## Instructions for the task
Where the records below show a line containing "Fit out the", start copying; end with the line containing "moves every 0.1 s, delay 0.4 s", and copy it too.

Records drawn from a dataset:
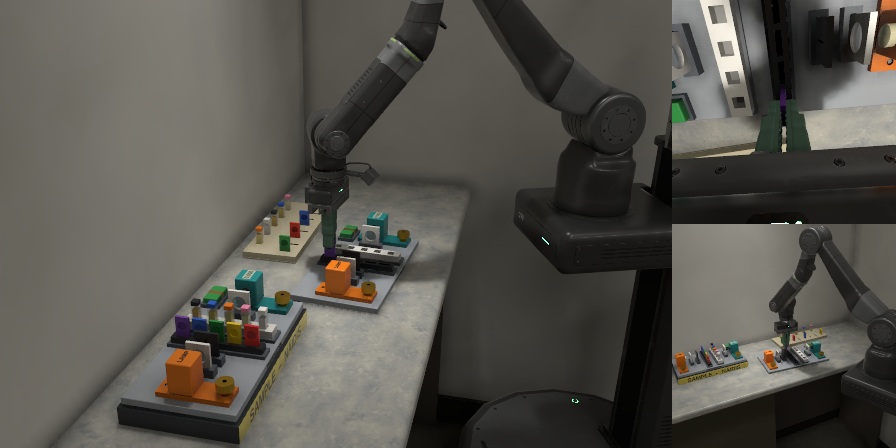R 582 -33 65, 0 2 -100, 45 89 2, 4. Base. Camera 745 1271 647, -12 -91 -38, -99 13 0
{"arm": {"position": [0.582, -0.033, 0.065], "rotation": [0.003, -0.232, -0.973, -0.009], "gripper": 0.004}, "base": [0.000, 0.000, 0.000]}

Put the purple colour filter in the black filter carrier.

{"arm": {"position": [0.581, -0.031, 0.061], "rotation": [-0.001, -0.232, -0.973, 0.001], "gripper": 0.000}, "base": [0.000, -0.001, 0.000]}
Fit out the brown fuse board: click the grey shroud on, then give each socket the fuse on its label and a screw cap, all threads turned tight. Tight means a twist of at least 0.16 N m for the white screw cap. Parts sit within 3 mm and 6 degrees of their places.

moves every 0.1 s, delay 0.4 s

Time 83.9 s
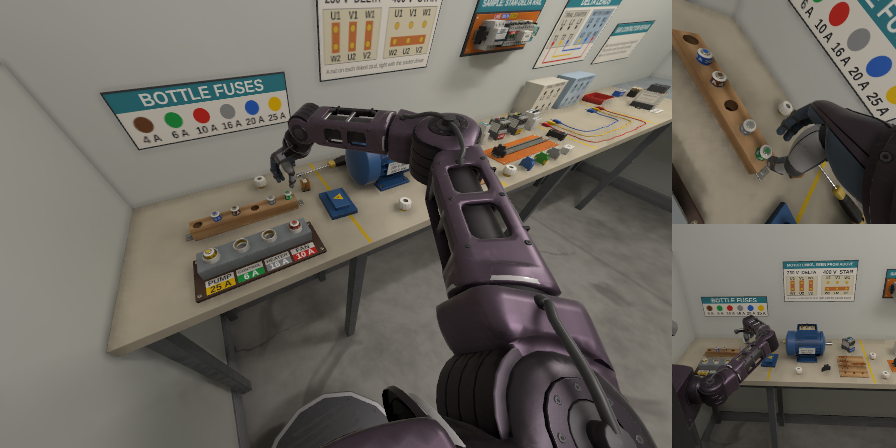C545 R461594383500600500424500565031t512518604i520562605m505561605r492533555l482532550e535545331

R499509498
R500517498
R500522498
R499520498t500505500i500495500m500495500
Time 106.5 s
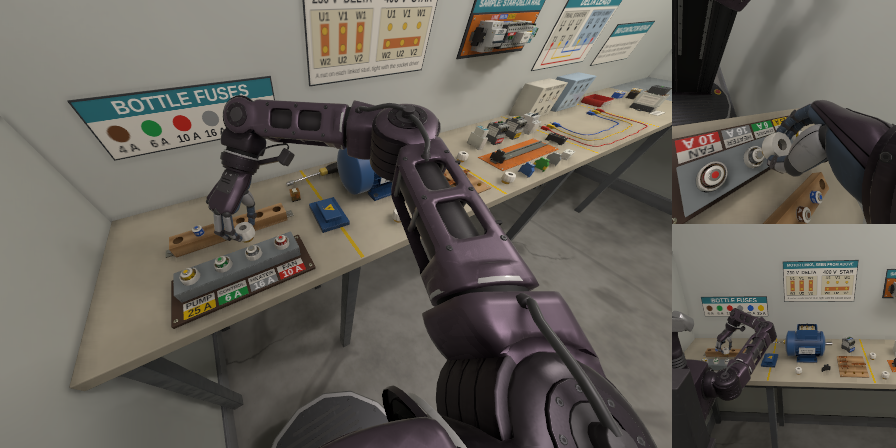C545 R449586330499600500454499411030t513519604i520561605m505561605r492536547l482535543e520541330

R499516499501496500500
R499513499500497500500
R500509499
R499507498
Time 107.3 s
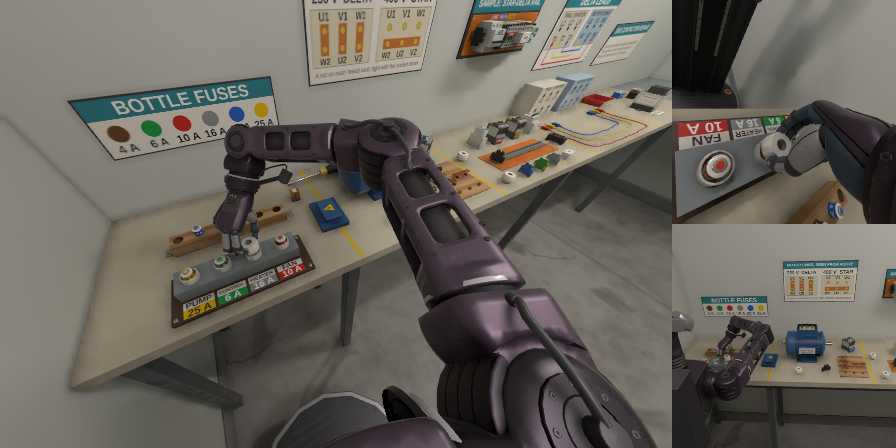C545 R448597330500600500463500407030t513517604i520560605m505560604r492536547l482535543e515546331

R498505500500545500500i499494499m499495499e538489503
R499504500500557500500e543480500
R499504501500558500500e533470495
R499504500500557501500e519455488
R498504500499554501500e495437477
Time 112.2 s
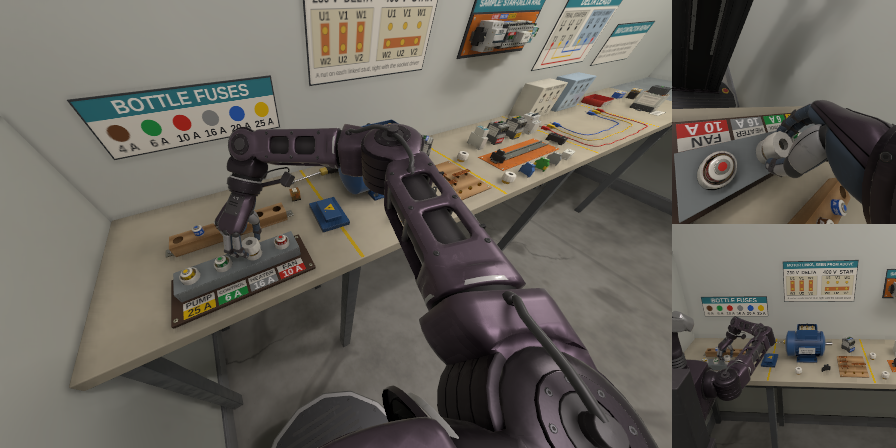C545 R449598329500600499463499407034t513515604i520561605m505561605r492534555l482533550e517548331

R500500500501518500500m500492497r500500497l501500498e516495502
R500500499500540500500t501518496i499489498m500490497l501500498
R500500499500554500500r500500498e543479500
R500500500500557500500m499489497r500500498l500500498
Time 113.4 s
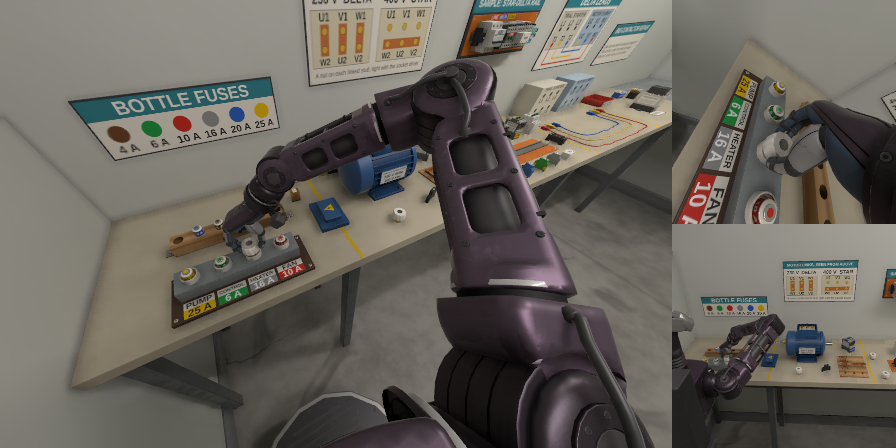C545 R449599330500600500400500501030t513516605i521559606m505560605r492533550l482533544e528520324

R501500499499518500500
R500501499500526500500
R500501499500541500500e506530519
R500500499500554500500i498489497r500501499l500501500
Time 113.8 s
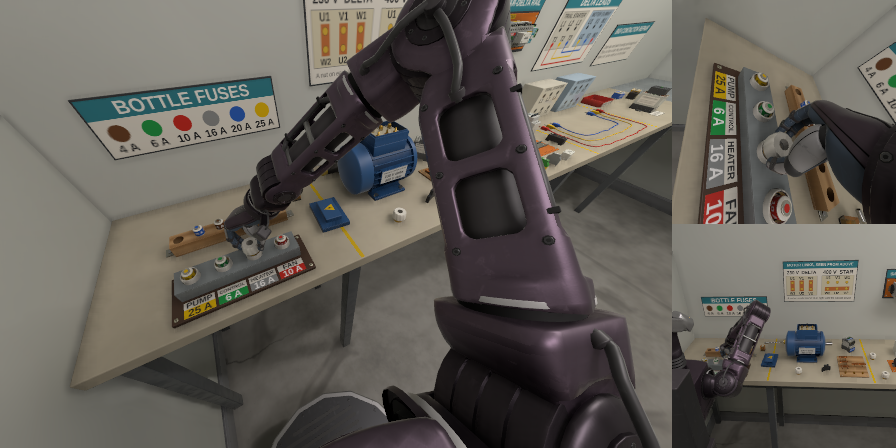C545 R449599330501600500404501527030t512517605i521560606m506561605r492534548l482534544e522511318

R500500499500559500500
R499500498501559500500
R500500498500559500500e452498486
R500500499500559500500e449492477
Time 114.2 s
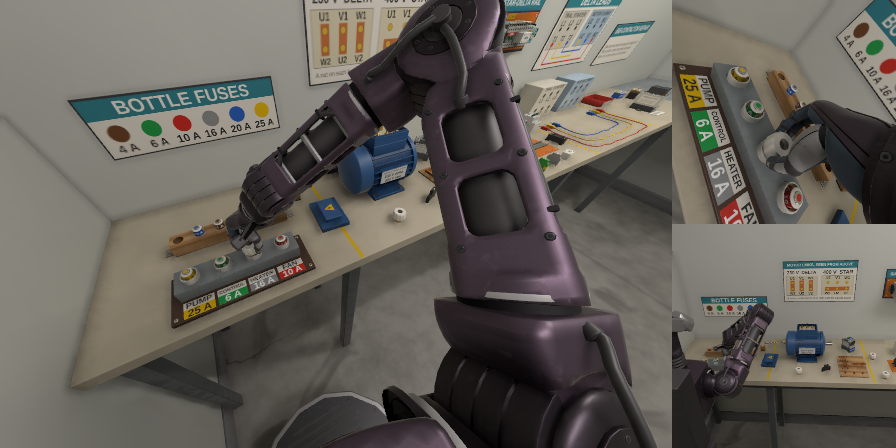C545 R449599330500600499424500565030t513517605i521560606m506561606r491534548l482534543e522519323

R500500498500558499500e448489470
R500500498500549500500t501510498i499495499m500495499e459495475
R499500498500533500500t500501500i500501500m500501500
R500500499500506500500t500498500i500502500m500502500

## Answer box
Fit out the brown fuse board: click the grey shroud on, then give each socket the fuse on its label and a screw cap, all threads turned tight. Tight means a twist of at least 0.16 N m for the white screw cap. Parts sit within 3 mm and 6 degrees of their places.

moves every 0.1 s, delay 0.4 s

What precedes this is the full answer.